1. Key Concepts and Formulas

• Condition for a Line to Lie in a Plane: For a line to lie entirely within a plane, two conditions must be simultaneously satisfied:
  1. Point Condition: Any arbitrary point on the line must also lie in the plane. This means that if $(x_1, y_1, z_1)$ is a point on the line, it must satisfy the plane's equation $Ax_1+By_1+Cz_1+D=0$.
  2. Perpendicularity Condition: The direction vector of the line must be perpendicular (orthogonal) to the normal vector of the plane. This implies their dot product must be zero: $\vec{b} \cdot \vec{n} = 0$.
• Extracting Information from Equations:
  • From the symmetric form of a line $\frac{x-x_1}{a} = \frac{y-y_1}{b} = \frac{z-z_1}{c}$:
    • A point on the line is $(x_1, y_1, z_1)$.
    • The direction vector of the line is $\vec{b} = a\hat{i} + b\hat{j} + c\hat{k}$.
  • From the general equation of a plane $Ax+By+Cz+D=0$:
    • The normal vector to the plane is $\vec{n} = A\hat{i} + B\hat{j} + C\hat{k}$.

2. Step-by-Step Solution

Step 1: Extract the point and direction vector of the line, and the normal vector of the plane.

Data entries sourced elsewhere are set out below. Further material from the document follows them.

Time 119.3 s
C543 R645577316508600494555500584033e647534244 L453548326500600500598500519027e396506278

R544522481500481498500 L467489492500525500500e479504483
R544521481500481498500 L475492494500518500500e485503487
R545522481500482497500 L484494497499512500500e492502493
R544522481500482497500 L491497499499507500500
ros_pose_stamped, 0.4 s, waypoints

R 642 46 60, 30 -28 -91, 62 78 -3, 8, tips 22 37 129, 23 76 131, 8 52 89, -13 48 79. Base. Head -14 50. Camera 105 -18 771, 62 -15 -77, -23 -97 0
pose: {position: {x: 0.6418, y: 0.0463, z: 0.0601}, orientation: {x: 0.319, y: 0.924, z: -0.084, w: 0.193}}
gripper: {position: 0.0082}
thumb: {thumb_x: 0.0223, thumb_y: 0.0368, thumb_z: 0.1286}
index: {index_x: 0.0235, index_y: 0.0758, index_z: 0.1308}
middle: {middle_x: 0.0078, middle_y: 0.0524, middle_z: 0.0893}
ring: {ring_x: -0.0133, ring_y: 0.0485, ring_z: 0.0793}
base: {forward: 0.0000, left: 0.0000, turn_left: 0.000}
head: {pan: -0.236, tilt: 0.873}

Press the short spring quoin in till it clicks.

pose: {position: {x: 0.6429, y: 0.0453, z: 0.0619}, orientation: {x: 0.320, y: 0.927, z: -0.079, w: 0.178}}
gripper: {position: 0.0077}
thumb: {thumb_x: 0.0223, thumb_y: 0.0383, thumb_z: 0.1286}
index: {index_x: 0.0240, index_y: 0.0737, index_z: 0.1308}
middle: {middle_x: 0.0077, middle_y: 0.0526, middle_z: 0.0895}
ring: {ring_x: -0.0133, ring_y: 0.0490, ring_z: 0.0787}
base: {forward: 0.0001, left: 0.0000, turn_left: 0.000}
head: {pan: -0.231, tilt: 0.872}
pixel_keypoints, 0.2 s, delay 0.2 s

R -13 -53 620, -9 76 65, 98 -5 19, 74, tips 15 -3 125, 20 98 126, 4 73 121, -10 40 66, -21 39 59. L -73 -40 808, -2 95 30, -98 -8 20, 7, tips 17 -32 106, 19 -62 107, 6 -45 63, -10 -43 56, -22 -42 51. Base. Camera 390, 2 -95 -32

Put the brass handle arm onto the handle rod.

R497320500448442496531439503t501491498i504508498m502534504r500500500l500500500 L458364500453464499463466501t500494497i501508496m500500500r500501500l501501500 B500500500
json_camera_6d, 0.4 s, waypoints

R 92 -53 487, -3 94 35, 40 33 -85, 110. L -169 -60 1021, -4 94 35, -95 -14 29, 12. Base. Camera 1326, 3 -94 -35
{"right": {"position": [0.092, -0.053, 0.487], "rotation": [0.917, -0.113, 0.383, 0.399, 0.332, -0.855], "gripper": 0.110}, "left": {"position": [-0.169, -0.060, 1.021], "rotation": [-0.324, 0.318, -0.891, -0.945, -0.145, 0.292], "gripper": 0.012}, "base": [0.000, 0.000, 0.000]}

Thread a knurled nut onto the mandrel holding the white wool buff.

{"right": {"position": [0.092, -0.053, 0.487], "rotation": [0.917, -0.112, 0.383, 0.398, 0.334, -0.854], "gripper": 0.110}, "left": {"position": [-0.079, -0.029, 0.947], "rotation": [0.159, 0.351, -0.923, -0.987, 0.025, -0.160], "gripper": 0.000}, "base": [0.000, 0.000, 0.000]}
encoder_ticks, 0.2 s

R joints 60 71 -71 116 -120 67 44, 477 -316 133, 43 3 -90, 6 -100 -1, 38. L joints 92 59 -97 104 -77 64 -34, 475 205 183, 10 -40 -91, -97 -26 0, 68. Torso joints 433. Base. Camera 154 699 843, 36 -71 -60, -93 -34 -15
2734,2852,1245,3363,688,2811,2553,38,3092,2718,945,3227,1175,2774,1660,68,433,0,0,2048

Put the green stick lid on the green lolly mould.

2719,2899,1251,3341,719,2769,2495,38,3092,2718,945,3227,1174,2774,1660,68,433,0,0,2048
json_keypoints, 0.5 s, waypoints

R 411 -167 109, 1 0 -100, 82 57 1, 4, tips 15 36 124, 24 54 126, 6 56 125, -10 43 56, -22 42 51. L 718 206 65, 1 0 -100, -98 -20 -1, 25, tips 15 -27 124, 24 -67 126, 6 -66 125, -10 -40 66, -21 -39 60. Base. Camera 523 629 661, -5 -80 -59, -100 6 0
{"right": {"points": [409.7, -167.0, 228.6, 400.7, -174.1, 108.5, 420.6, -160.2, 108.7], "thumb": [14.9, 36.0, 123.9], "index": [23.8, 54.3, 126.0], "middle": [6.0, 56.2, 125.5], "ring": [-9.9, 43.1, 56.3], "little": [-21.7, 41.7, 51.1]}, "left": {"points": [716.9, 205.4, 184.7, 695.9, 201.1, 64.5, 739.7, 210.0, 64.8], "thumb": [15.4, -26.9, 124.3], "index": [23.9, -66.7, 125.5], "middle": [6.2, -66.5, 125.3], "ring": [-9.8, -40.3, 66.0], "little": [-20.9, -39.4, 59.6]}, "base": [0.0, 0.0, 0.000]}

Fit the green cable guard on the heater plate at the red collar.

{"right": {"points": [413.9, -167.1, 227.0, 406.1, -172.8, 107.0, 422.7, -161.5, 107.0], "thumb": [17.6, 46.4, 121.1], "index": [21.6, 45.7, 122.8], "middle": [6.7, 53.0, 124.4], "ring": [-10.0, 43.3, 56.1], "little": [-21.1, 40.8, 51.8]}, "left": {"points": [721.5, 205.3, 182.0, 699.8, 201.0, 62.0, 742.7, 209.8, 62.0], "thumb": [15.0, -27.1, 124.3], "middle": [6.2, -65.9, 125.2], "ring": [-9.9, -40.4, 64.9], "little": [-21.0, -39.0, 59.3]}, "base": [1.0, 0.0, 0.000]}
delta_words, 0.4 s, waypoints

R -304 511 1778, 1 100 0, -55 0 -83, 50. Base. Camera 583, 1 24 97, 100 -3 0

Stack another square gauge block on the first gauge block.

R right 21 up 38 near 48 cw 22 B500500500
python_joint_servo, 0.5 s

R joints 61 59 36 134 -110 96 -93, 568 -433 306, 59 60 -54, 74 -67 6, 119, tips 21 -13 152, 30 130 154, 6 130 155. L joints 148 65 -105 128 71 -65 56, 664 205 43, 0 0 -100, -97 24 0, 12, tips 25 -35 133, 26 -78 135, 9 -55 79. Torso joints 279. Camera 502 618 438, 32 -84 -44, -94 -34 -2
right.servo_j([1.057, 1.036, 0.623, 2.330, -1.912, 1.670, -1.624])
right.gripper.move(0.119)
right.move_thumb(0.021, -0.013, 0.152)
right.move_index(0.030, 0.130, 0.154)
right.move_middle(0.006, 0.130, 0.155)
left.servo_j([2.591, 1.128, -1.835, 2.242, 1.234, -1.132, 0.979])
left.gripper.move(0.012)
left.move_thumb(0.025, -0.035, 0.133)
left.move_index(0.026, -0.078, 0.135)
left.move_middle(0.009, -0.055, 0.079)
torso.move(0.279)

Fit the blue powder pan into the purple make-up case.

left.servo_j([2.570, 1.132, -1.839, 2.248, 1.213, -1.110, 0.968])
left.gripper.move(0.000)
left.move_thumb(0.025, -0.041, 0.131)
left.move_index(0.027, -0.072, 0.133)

• What we are doing: We are identifying the key geometric components (a point and direction vector for the line, and a normal vector for the plane) from their given equations.
• Why we are doing it: These components are essential for applying the conditions for a line to lie in a plane.
• Action:
  • Given line: $\frac{x - 2}{3} = \frac{y - 1}{-5} = \frac{z + 2}{2}$
    • By comparing with $\frac{x-x_1}{a} = \frac{y-y_1}{b} = \frac{z-z_1}{c}$, we find:
    • A point on the line is $P_0(x_1, y_1, z_1) = (2, 1, -2)$. (Note: $z+2 = z-(-2)$).
    • The direction vector of the line is $\vec{b} = 3\hat{i} - 5\hat{j} + 2\hat{k}$.
  • Given plane: $x + 3y - \alpha z + \beta = 0$
    • By comparing with $Ax+By+Cz+D=0$, we find:
    • The normal vector to the plane is $\vec{n} = 1\hat{i} + 3\hat{j} - \alpha\hat{k}$.
• Reasoning: Correctly identifying these vectors and points is the foundational step before applying any conditions.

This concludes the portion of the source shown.